Enviado por Sergio Hinojosa


Partes: 1, 2

 

  • Lo que me había hecho apasionarme por el marxismo seguía vigente, pero no la vida organizativa, tampoco aquella forma tan peculiar y tan entrañable del lazo social que antes me habían animado.
  • Lo que no marchaba se tradujo a otros términos y se desplazó hacía aspectos sintomáticos que me incomodaban e incluso me hacían sufrir. Fue por esa punta del malestar por donde entré realmente en contacto con ese método y esa práctica tan singulares que constituyen el psicoanálisis.
  • Mi trabajo posterior en este campo me deparó momentos buenos y malos. Muchos de estos momentos compartidos con algunos de los hoy aquí presentes.
  • La neurosis con sus síntomas encriptados me abrió las orejas al ruido fónico más allá del sentido. El encuentro con la psicosis me abrió una serie de preguntas, un poco tontas tal vez, pero aún abiertas, al menos para mí. ¿Qué fuerza es la que permite unir unas palabras con otras hasta formar frases? ¿qué confiere eso que llamamos significación a estas frases?¿qué hace de ese río de sonidos un horizonte habitable y humano? ¿cómo se hace posible el orden y la ley, más allá del sentido aparente de las significaciones?
  • Todas estas preguntas no constituyen para mi un horizonte especulativo, sino una atención particular al una por una de las voces que hablan en mi despacho. Decir "consulta" y "clínica" supone admitir una solidaridad con las prácticas sanitarias y médicas, las cuales parecen haber renunciado, y cada vez de manera más tajante, a la palabra como condición de su experiencia. Sin embargo, algún nombre tenemos que dar a ese lugar en donde la palabra circula como ese río de sonidos de manera tan peculiar. Tan sólo quiero con ello abrir la pregunta para despegarnos de esas certidumbres cotidianas que nos hacen olvidar la radical especificidad de la teoría de Freud.
  • Río de sonidos, cadena significante, efectos de significación…

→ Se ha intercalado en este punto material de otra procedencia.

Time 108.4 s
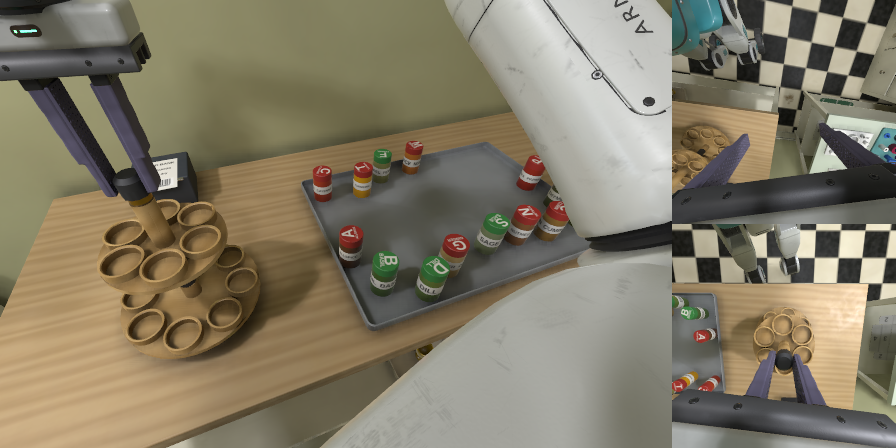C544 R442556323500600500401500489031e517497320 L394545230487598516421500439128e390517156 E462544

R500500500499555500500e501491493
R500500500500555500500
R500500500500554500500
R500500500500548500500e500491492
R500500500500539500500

  • Que experimentemos un cierto equilibrio psíquico en esa vorágine es poco menos que un milagro. Que el orden de esos significantes construya un mundo apacible, y no un infierno interior en donde no haya paz para el serhablante, es toda una proeza del amor. El bálsamo está bien. Pero no basta quedarse anonadado con eso, hay que acercarse más para ver algo más difícil de ver: que la paz es más hija de la muerte que del amor. Entendámonos, no es Eros quien fija la ley y concede un lugar al sujeto como exclusión en esa cadena: es Thanatos el que da lugar al ser del sujeto entre el dicho y el cuerpo. Obtener un puesto en el mundo no es un trabajo de ligazón de palabras cementadas desde la economía del placer/ displacer, sino el producto de un corte, de una muerte de la Cosa (das Ding) en la palabra. Muerte que supone, por ejemplo, la separación de la palabra de la boca. Los órganos se someten todos, en lo que les toca de lo que Freud llamó organización pulsional, a un destino más allá del magma biológico. También la boca, que aunque siga masticando y engullendo, se usa sin echar cuenta de ella al hablar. Todos comprobamos como se pierde la resistencia en su manejo, y ligera, campa montaraz por sus respetos.

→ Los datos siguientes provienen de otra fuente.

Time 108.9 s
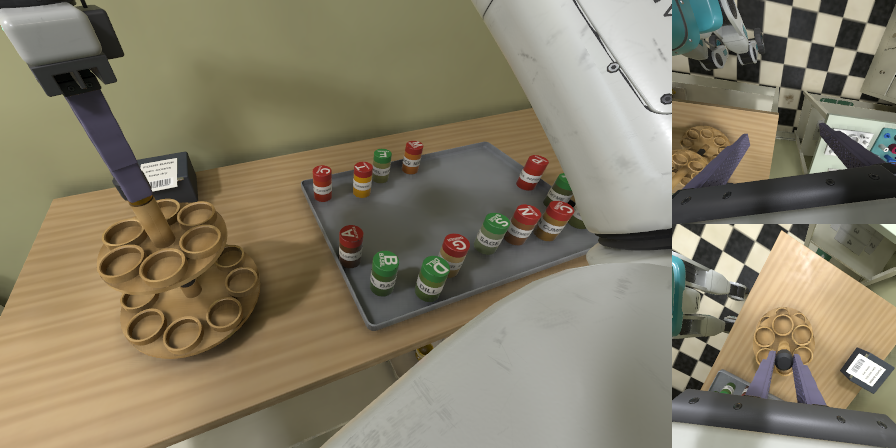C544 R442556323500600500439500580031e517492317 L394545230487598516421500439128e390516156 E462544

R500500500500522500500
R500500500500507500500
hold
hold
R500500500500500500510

  • Nuestros – es literalmente un decir- cuerpos portan los seres que somos, son cuerpos sometidos al bios, a las leyes de la naturaleza. Sin embargo, para dar cuenta de la naturaleza de eso que somos no bastan las fórmulas bioquímicas, tampoco el lenguaje poético, aunque éste ande más próximo a lo que está en juego. Lo que somos no deja de inscribirse, por eso sentimos que somos, y no deja de inscribirse como lugar excéntrico del discurso, esto es, más allá de lo que decimos u oímos.
  • Somos siempre en otro lugar del que pensamos o del que nombramos con nuestro decir. A ese lugar del ser, Heidegger le llamó Da-sein. Pero este lugar de mirada, este polo de la percepción no es sin embargo la causa de nuestra trayectoria vital. Permite, eso sí, la ilusión de tener la sartén por el mango. La mirada que somos como epifenómeno no es , sin embargo, el resultado del funcionamiento de la cadena que alberga ese hueco, esa exclusividad focal desde la que experimentamos el acontecer.

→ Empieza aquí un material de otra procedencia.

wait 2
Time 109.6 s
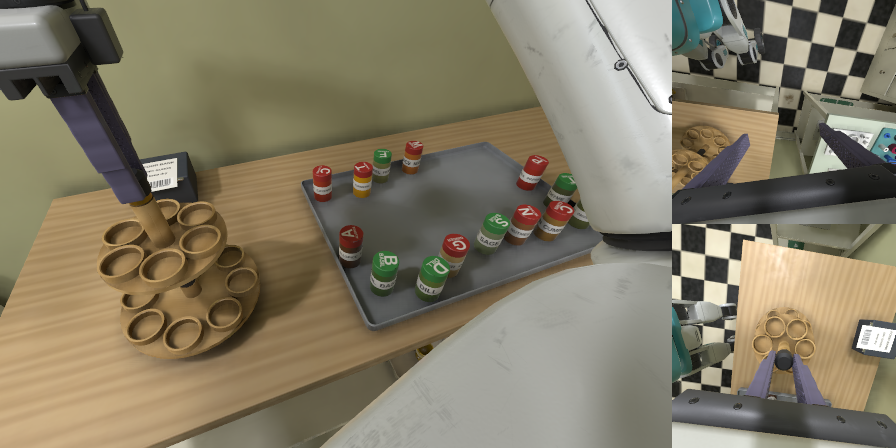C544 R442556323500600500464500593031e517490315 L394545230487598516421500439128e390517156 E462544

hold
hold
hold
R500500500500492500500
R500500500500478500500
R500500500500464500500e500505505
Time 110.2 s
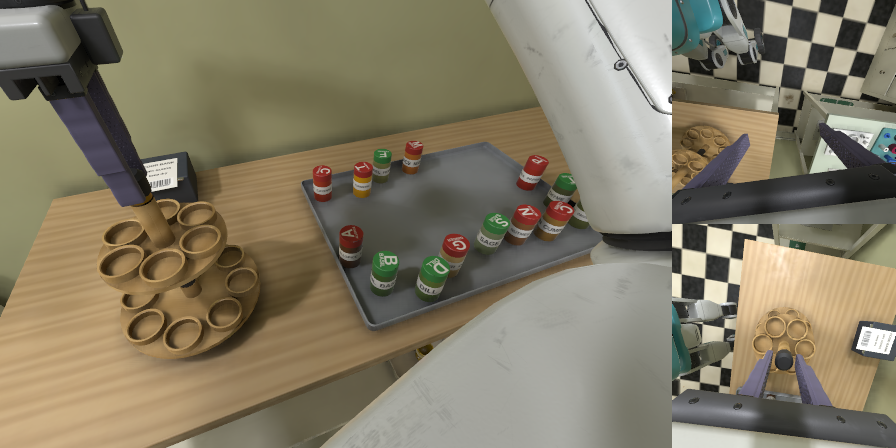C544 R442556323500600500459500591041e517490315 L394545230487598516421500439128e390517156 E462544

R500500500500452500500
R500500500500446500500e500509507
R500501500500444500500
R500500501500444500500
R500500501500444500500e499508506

  • Este lugar para la perplejidad o para la ingenuidad, este lugar por el que asoma una de las puntas del sujeto no se deja escribir fácilmente en fórmula alguna. La filosofía ha gustado pensar ese agujero recubriéndolo de mirada reflexiva para adueñarse en un intento desesperado del destino, de los que nos guía. Pero para situarnos en ese punto de apertura desde el que intentamos mordernos los dientes hay que no dejarse seducir por la inmediatez del fenómeno.
  • Nos deja perplejos que no deje de inscribirse la percepción desde el Dasein, desde "el ex –sistente ahí que somos", ¿por qué habría de subsistir ese foco desde el que vemos, amamos y odiamos al mundo? Si esa apertura se mantiene, ello quiere decir que algo sobrevive en esa deriva de la significante, que no todo queda barrido cuando la palabra marcha de la boca o queda escrita en el papel, o simplemente pasa por esa apertura del pensar- ahí. O lo que es lo mismo, que algo hace de barra para que todo no sea un flujo significante sin punto de amarre.
  • Descartes habló del Yo como punto de partida consistente en la medida en que formaba parte de una sustancia. Creer que la sede del pensamiento era el Yo, suponía el advenimiento del Yo como síntesis de la cadena pensada, del río de la experiencia en tanto pensada. "Algo hay en mí que piensa", aunque delire o no exista mi cuerpo, eso subsistirá. Lacan le objetó, por Freud, que ese algo que en mí piensa no es Yo, sino Inconsciente. De tal modo, que allí donde nos pensamos no somos … sino objetos imaginados, objetos construidos para el pathos del cuerpo propio.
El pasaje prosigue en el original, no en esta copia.